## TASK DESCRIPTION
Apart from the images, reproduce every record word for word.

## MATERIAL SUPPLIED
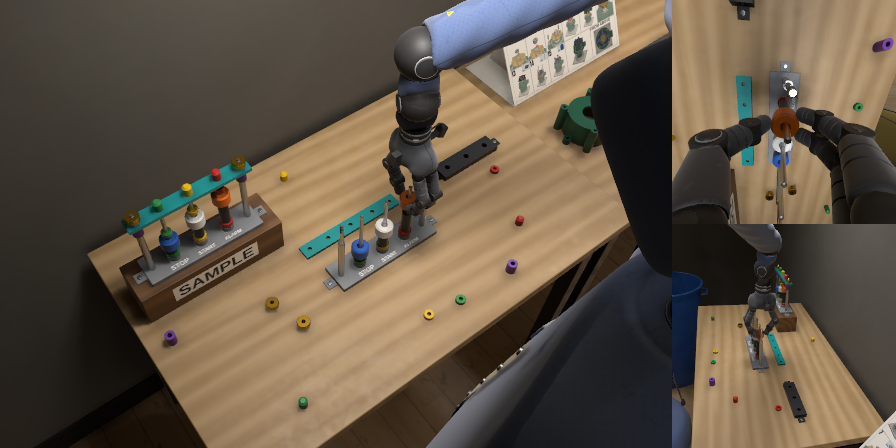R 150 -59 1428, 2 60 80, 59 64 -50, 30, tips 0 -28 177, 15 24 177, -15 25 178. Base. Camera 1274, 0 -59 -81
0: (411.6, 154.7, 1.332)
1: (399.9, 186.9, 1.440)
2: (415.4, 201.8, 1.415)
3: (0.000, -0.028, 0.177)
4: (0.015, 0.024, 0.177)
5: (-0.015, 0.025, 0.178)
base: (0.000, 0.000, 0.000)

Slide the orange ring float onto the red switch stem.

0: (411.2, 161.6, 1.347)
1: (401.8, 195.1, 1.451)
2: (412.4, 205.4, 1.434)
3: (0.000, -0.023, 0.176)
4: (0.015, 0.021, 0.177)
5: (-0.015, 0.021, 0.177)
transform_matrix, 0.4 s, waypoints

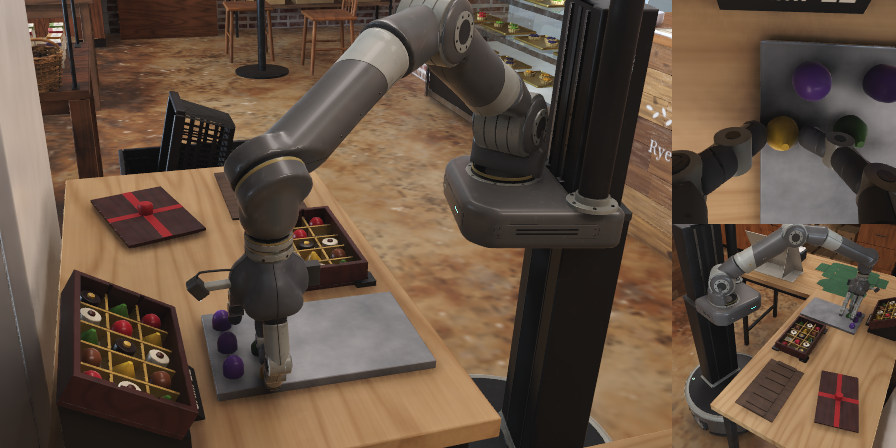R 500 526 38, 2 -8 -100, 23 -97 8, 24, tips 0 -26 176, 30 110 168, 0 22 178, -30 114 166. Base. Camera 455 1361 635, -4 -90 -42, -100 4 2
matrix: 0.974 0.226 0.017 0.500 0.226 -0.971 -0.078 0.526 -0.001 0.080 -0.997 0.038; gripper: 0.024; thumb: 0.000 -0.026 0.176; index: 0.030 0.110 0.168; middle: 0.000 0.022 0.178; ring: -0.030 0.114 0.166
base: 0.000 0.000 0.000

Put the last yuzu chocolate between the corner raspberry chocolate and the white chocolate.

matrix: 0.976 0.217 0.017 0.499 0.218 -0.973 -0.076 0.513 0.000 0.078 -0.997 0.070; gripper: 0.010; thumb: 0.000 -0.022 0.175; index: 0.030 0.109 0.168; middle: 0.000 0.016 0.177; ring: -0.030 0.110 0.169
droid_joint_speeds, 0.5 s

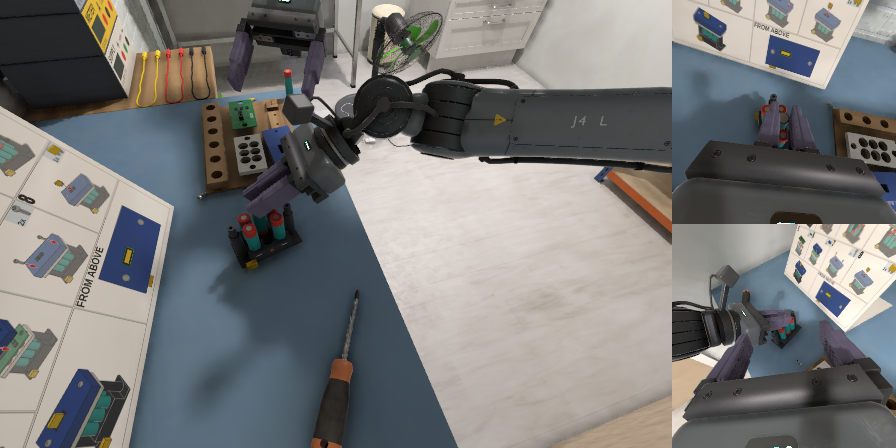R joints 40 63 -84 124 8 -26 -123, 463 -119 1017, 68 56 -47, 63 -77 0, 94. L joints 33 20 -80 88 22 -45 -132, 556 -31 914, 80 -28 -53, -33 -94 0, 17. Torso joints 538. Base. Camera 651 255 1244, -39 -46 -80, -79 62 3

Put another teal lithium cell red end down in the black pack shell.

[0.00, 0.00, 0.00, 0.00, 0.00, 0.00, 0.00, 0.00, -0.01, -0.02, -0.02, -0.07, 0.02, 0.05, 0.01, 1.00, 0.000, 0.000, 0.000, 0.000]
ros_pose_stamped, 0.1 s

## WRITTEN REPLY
R 150 -59 1428, 2 60 80, 59 64 -50, 30, tips 0 -28 177, 15 24 177, -15 25 178. Base. Camera 1274, 0 -59 -81
0: (411.6, 154.7, 1.332)
1: (399.9, 186.9, 1.440)
2: (415.4, 201.8, 1.415)
3: (0.000, -0.028, 0.177)
4: (0.015, 0.024, 0.177)
5: (-0.015, 0.025, 0.178)
base: (0.000, 0.000, 0.000)

Slide the orange ring float onto the red switch stem.

0: (411.2, 161.6, 1.347)
1: (401.8, 195.1, 1.451)
2: (412.4, 205.4, 1.434)
3: (0.000, -0.023, 0.176)
4: (0.015, 0.021, 0.177)
5: (-0.015, 0.021, 0.177)
transform_matrix, 0.4 s, waypoints

R 500 526 38, 2 -8 -100, 23 -97 8, 24, tips 0 -26 176, 30 110 168, 0 22 178, -30 114 166. Base. Camera 455 1361 635, -4 -90 -42, -100 4 2
matrix: 0.974 0.226 0.017 0.500 0.226 -0.971 -0.078 0.526 -0.001 0.080 -0.997 0.038; gripper: 0.024; thumb: 0.000 -0.026 0.176; index: 0.030 0.110 0.168; middle: 0.000 0.022 0.178; ring: -0.030 0.114 0.166
base: 0.000 0.000 0.000

Put the last yuzu chocolate between the corner raspberry chocolate and the white chocolate.

matrix: 0.976 0.217 0.017 0.499 0.218 -0.973 -0.076 0.513 0.000 0.078 -0.997 0.070; gripper: 0.010; thumb: 0.000 -0.022 0.175; index: 0.030 0.109 0.168; middle: 0.000 0.016 0.177; ring: -0.030 0.110 0.169
droid_joint_speeds, 0.5 s

R joints 40 63 -84 124 8 -26 -123, 463 -119 1017, 68 56 -47, 63 -77 0, 94. L joints 33 20 -80 88 22 -45 -132, 556 -31 914, 80 -28 -53, -33 -94 0, 17. Torso joints 538. Base. Camera 651 255 1244, -39 -46 -80, -79 62 3

Put another teal lithium cell red end down in the black pack shell.

[0.00, 0.00, 0.00, 0.00, 0.00, 0.00, 0.00, 0.00, -0.01, -0.02, -0.02, -0.07, 0.02, 0.05, 0.01, 1.00, 0.000, 0.000, 0.000, 0.000]
ros_pose_stamped, 0.1 s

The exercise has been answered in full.